In one sense, the Swiss have retained sovereignty. In most areas, formally they do not have to update their laws to keep in step with changes in EU rules. However, the practical consequence of Swiss laws not being kept in alignment with EU rules is that their companies would not be able to trade with the EU. The result is that they adopt a practice of copying EU rules (or ‘autonomously updating’) and all Swiss federal legislation contains an assessment of its compatibility with EU law. Swiss legislators do not have the right to vote on EU rules, so the practice of formal sovereignty means the Swiss largely end up as rule-takers.
In addition, while the Swiss wished to exclude free movement of people and include free movement of capital and services in their agreement with the EU, the opposite occurred and the Swiss were obliged to permit EU immigration and were not granted privileged access for services exports. In particular, Swiss financial firms face licensing and other barriers in the EU that do not apply to EU incorporated and authorised firms. Indeed, in the view of representatives of Swiss financial institutions to whom we spoke, the supervision of Swiss regulation by the EU is greater than that which occurs within the EU. The Swiss found that when they negotiated with a much larger partner, the larger partner dictated the terms.
Those who think that the UK would have a stronger negotiating position with the EU because we have a trading deficit with the EU should note two key facts. First, the Swiss trade deficit with the EU is very similar in absolute size to that of the UK. Second, the UK has a surplus in trade in services with the EU, whereas Switzerland has a deficit in services as well as goods.
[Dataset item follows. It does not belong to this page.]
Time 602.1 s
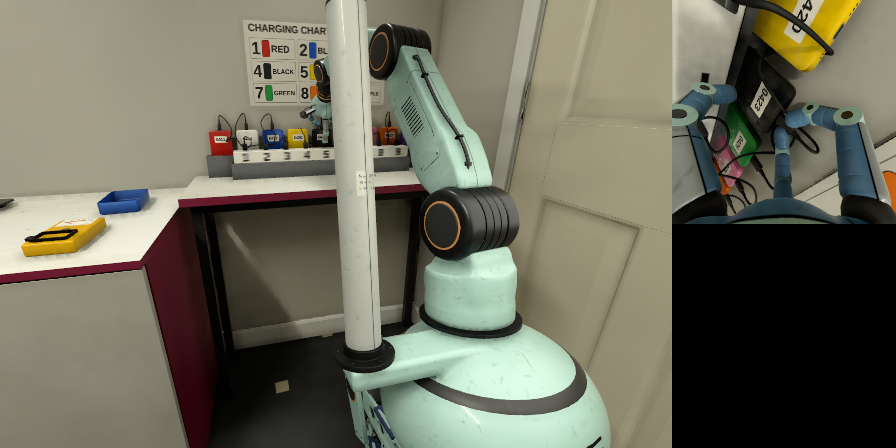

A deal in which the UK and EU achieved mutual free trade in goods but not services, just like Switzerland, might be advantageous for the trade balances of some of the other EU member states whilst being at the expense of the UK.
Some Eurosceptics point out that the Swiss export more per capita to the EU than the UK even although Switzerland is outside the EU and the UK is in. However, this is potentially misleading. The Swiss export successfully in goods markets and in non-life insurance; in other words, where they have an agreement with the EU and where they update their laws to stay in line with the EU. Outside of non-life insurance, the Swiss do not have a strong export performance in services, even though financial services are more important for the Swiss economy than the UK economy.
The UK Independence Party also points to the global free trade agreements struck by Switzerland and say that they have achieved more than the EU and provide a model for what could be achieved by the UK. In fact, the EU has free trade agreements in place or in the pipeline with all the significant economies, except China, with which Switzerland has a deal. If one examines the terms of the Swiss-Chinese agreement, it is notable how bad the terms are and how particularly bad they would be if they applied to an agreement between the UK and China.
Switzerland also contributes to EU budgets. The Swiss contribution is substantially lower than the Norwegian contribution. If the UK paid the same per capita rate its net contribution would fall by 55%. However, contributions are in part meant to cover the costs of the EU ensuring and developing the freedoms in the Treaty as well as flanking measures such as the Common Foreign and Security Policy. Neutral Switzerland has much more limited ambition as regards security measures than the UK, and has no bilateral agreement with the EU on services and capital – all key issues from a UK perspective.
Will the Swiss-EU arrangement endure? The EU does not consider it to be viable on a continuing basis. In 2010, the Council of the EU said “the approach taken by Switzerland to participate in EU policies and programmes through sectoral agreements in more and more areas in the absence of any horizontal institutional framework, has reached its limits and needs to be reconsidered.” And last year, the Swiss population voted by referendum to restrict immigration. This potentially means that if an implementing law were adopted by the Swiss government, then Switzerland would be in breach of the bilateral agreement on free movement of people. If this were the case, then the “guillotine” could be triggered and all the agreements fall away.
- This article is adapted from the Policy Network’s paper, What Would Out Look Like? Testing Eurosceptic Alternatives to EU Membership, where fuller links and citations can be found. It represents the views of the authors and not the London School of Economics.
- Pat McFadden is shadow minister for Europe and Andy Tarrant is his advisor on the EU referendum.